而之後,劉榮當然是不能就此告退離去了。


    跪在老爹的身旁,過了許久之後,天子劉啟,這才在王仡的攙扶之下,要起身離去。


    見此,劉榮自然也是立即起身,走到了老爹的身旁扶起了老爹。


    而之後,劉榮便與王仡一同,攙扶著天子劉啟出了麒麟殿,然後扶著老爹坐上了龍攆之上。


    待到了麒麟殿中之時,卻見到,竇太後與薄皇後據在此處。


    躺在床榻之上,天子劉啟便是說道:“再過些時日,便是到了將太子過繼與皇後之時了”。


    說完,天子劉啟當即卻是咳嗽了起來。


    聞此言,劉榮自然是麵露哀傷之色,忙上前跪地言道:“是兒臣不孝,父皇如今抱病,卻還要父皇心憂兒臣之事矣”。


    一旁的薄皇後,也是湊到了近前,雙眼紅潤,哽咽道:“此是臣妾的罪過”。


    而不等天子劉啟說話,一旁的竇太後是看不下去了,“皇帝抱病,要安心修養,皇後與太子在皇帝麵前哭哭啼啼的,這是要做何?”。


    竇老太太一番訓斥後,兩人當即便是止住了哽咽之聲。


    在老太太的示意之下,劉榮與薄皇後向老爹行了個禮,便要告退離去。


    走之前,劉榮似乎是想到了什麽,又對天子劉啟說道:“兒臣想要私下去見一見那匈奴使者,還望父皇準許”。


    “太子欲見匈奴使者做何?”。上次匈奴使者來之,劉榮便奏請過天子劉啟,要去見之。
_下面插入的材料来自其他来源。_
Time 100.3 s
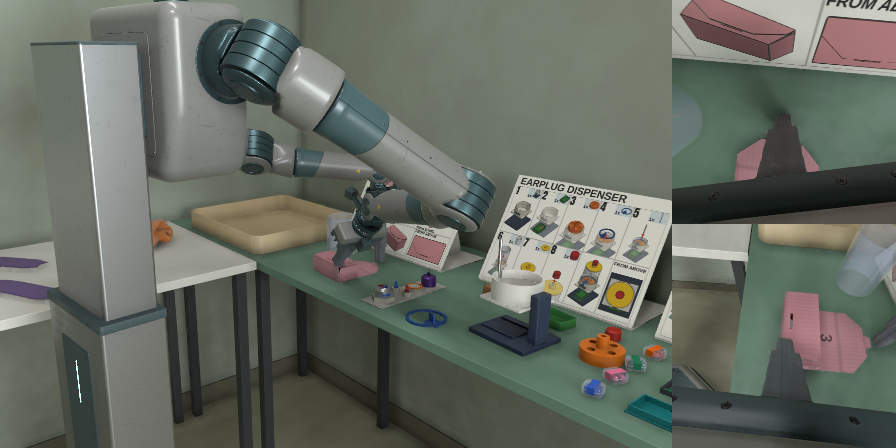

    最終劉榮倒是從其口中打聽出來了些有價值的消息,這一次又不知為何如此。


    而劉榮則是回道:“稟父皇,兒臣是以為,匈奴單於想來不單單是隻因我漢家立儲,便遣使而來,固此,便想要見上一見那匈奴使者。也好…………”。


    劉榮如此說,天子劉啟沉默了好有一陣,這才說道:“太子要見…………那便去見吧,隻是一定要把握好分寸”。


    “諾!兒臣遵命”。


    從麒麟殿中走出來之後,劉榮便是攙扶著薄皇後回宮。


    馬上就要和劉榮做真正的母子了,薄皇後倒是沒有拒絕劉榮上前之攙扶。


    到了椒房殿中,劉榮便是出言安慰薄皇後,“母後,父皇的病,雖是頑疾,但卻也也並非不可醫治,還請母後過於傷神才好。


    兒臣定會再到高廟中,為父皇祈福的”。


    聞此言,薄皇後是言道:“太子仁孝之心,本宮知之,如今也隻盼高皇帝保佑,陛下能早日康複”。


    而之後,劉榮便是辭別了薄皇後回太子宮而去。


    ……………………………………………………………………


    回到宮中未過多久,劉榮便是在侍從的引領之下,到了這韓奕所在的一處偏殿之中。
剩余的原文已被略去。